Boy versus girl? [the interviewer asked]
“Boy versus girl. Black versus white,” replied the slim, attractive, brownskinned Chisa Hutchinson, with a shrug.
She had written only one play, an unproduced “The Goddess Complex” — “about the pitfalls of interracial dating” — before this one.
“I’m back in school now,” says Vassar graduate Hutchinson. “My final year at NYU Tisch. Karen Eilbacher, the actress who plays Kia, goes to Tisch too.”
In the summer of 2007, around six months after she’d sent a draft of “She Like Girls” to the Lark Play Development Center in New York City, she got a call from them.
“By now I was teaching in California. They said: ‘We want to have a reading of your play.’ I said: ‘Great! Let me know how it turns out.’ They said: ‘No, no, you have to be here to get the whole experience.’ They flew me here. The reading got a strong response, and a few months later the Lark did a bare bones production with Karen Eilbacher as Kia, and she was marvelous.”
Chisa Hutchinson says she must have gone through six or seven endings of the play until she got it right. And that ending comes to this auditor, anyway, as quite a wallop.
“On the one hand, she [Kia] has to die, there’s no getting around it. And it’s really hard to make it less unpalatable, less dissatisfying. In one draft, she was a victim. Now she’s not.”
But you have to see and/or read the play to see how she’s not.
There is a strong, unbending mother figure in “She Like Girls.”
Tell me about your mother, this journalist urged.
“Actually I have three mothers,” the playwright answers. There’s my biological mother, whom I don’t know very well. She gave me to my mom, Brenda, who took me to Pentecostal church every Sunday, and is the most big-hearted woman you’ll ever meet. When I finally got around to talking with her about these things, I did it in terms of that character, Joe, in [Tony Kushner’s] ‘Angels in America,’ who’s gay but fighting it. My mom’s response was: ‘How does it come out? Did he win?’ — in other words, did he fix it? She didn’t come to the reading of ‘She Like Girls’ and was really uncomfortable about it. When we did a workshop, I felt her cringing, and at the end she said: ‘Where do you come up with this stuff?’ But she called me later — it’s still on my voicemail after two years — ‘Just to tell you I love you…’ ”

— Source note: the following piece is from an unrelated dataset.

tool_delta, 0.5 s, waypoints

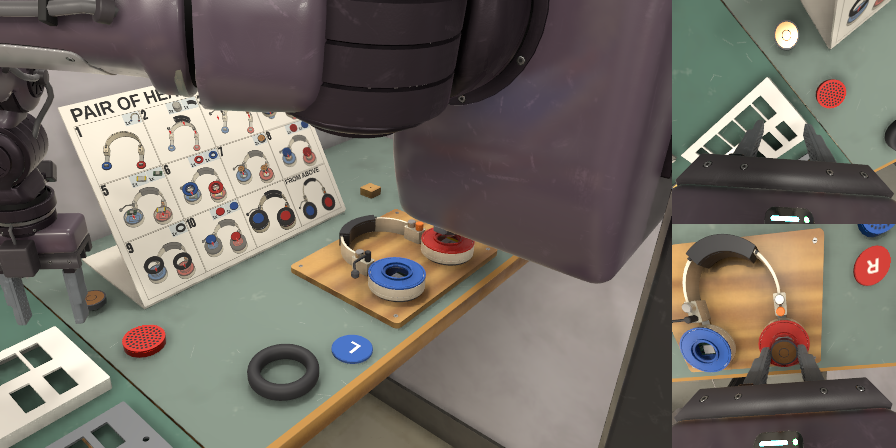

Then there is Mother No. 3 — described only as “a quirky Buddhist white psychologist lady I’m staying with at the moment.”
Chisa Hutchinson, born in Queens, New York, May 23, 1980, is also, she says, “real close” to her father — “a compensation manager” on a national magazine. “He crunches a lot of numbers.” Pause. “I have two other dads too.”
So, Chisa Hutchinson, how close are you to Kia Clark? Do you have any boyfriends? Girlfriends?
“Not at the moment,” comes the answer.
It is the play that must, when you get down to it, answer for her.